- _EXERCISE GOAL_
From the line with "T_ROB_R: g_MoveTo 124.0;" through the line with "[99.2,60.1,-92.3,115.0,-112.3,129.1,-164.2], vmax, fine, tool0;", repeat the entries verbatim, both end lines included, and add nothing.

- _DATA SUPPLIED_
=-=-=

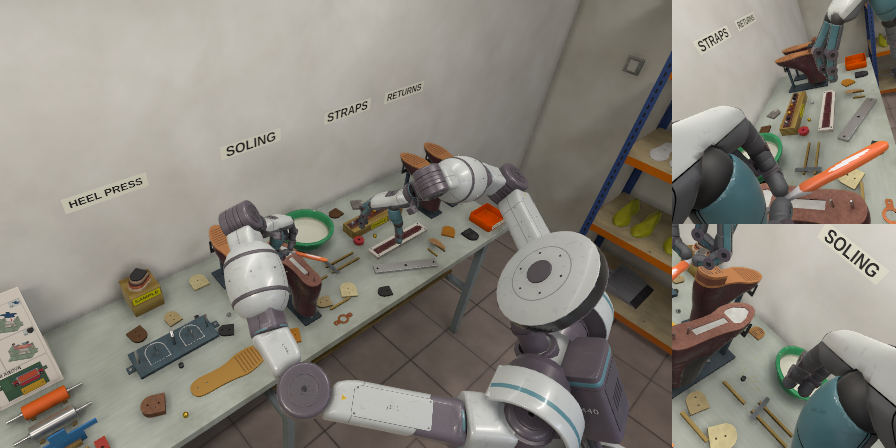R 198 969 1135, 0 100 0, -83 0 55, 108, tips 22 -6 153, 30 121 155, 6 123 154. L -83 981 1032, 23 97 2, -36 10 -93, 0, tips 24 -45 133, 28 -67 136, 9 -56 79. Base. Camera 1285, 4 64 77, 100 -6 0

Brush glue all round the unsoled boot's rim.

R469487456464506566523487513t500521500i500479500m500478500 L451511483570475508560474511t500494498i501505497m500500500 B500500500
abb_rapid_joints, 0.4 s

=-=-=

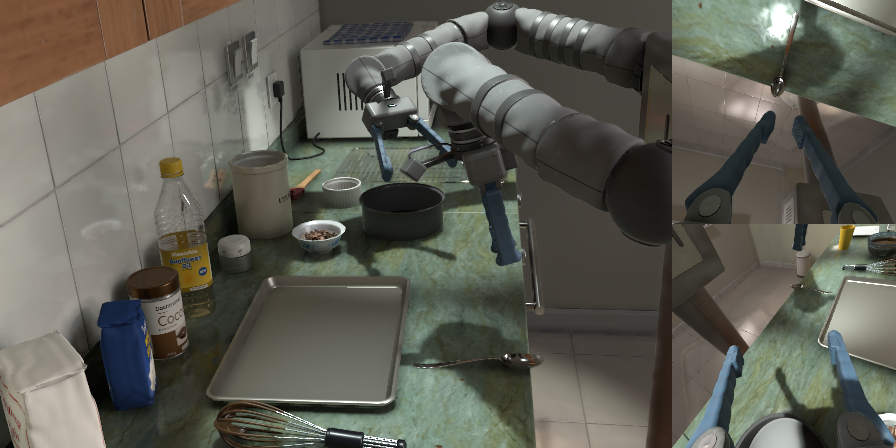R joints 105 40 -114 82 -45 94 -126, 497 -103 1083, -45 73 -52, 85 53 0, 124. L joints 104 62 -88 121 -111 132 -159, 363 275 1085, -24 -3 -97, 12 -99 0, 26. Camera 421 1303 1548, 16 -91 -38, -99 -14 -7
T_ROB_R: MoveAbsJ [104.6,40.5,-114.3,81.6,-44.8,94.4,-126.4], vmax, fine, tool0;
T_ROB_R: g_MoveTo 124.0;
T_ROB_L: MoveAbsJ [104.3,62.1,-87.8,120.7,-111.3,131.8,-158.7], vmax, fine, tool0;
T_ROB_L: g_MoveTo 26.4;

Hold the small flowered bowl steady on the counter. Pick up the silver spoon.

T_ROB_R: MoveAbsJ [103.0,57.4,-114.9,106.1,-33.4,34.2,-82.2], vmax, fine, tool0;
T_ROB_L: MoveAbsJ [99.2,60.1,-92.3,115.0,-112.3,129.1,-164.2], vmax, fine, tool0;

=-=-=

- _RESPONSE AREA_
T_ROB_R: g_MoveTo 124.0;
T_ROB_L: MoveAbsJ [104.3,62.1,-87.8,120.7,-111.3,131.8,-158.7], vmax, fine, tool0;
T_ROB_L: g_MoveTo 26.4;

Hold the small flowered bowl steady on the counter. Pick up the silver spoon.

T_ROB_R: MoveAbsJ [103.0,57.4,-114.9,106.1,-33.4,34.2,-82.2], vmax, fine, tool0;
T_ROB_L: MoveAbsJ [99.2,60.1,-92.3,115.0,-112.3,129.1,-164.2], vmax, fine, tool0;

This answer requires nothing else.